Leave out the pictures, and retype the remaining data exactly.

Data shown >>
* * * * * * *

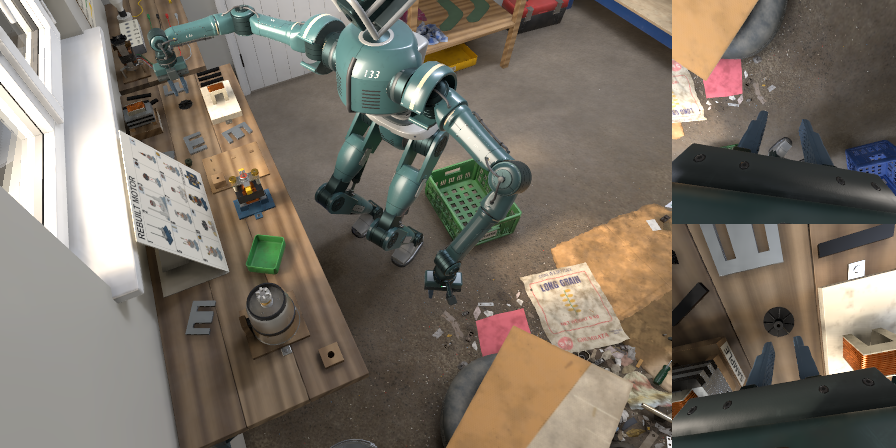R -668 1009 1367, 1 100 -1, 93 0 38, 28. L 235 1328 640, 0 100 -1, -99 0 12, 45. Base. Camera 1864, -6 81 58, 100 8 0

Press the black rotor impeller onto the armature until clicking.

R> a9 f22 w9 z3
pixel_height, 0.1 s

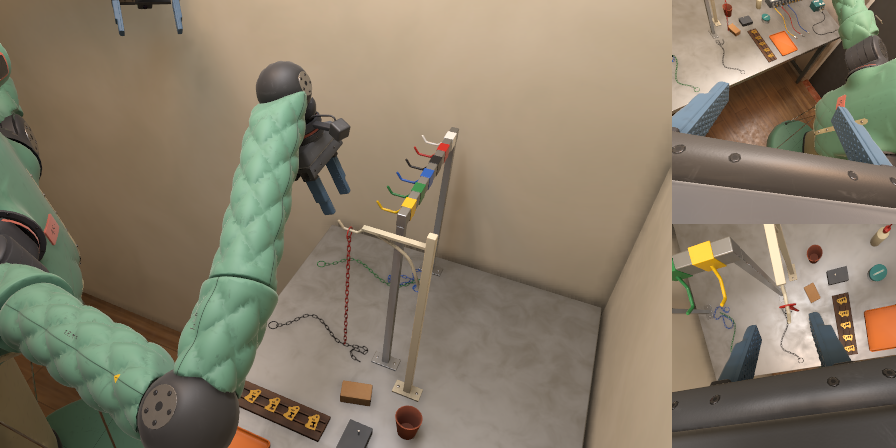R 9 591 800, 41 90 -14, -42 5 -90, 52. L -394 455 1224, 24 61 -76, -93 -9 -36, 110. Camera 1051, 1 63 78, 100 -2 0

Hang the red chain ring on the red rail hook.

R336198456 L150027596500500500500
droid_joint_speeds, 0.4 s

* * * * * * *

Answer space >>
R -668 1009 1367, 1 100 -1, 93 0 38, 28. L 235 1328 640, 0 100 -1, -99 0 12, 45. Base. Camera 1864, -6 81 58, 100 8 0

Press the black rotor impeller onto the armature until clicking.

R> a9 f22 w9 z3
pixel_height, 0.1 s

R 9 591 800, 41 90 -14, -42 5 -90, 52. L -394 455 1224, 24 61 -76, -93 -9 -36, 110. Camera 1051, 1 63 78, 100 -2 0

Hang the red chain ring on the red rail hook.

R336198456 L150027596500500500500
droid_joint_speeds, 0.4 s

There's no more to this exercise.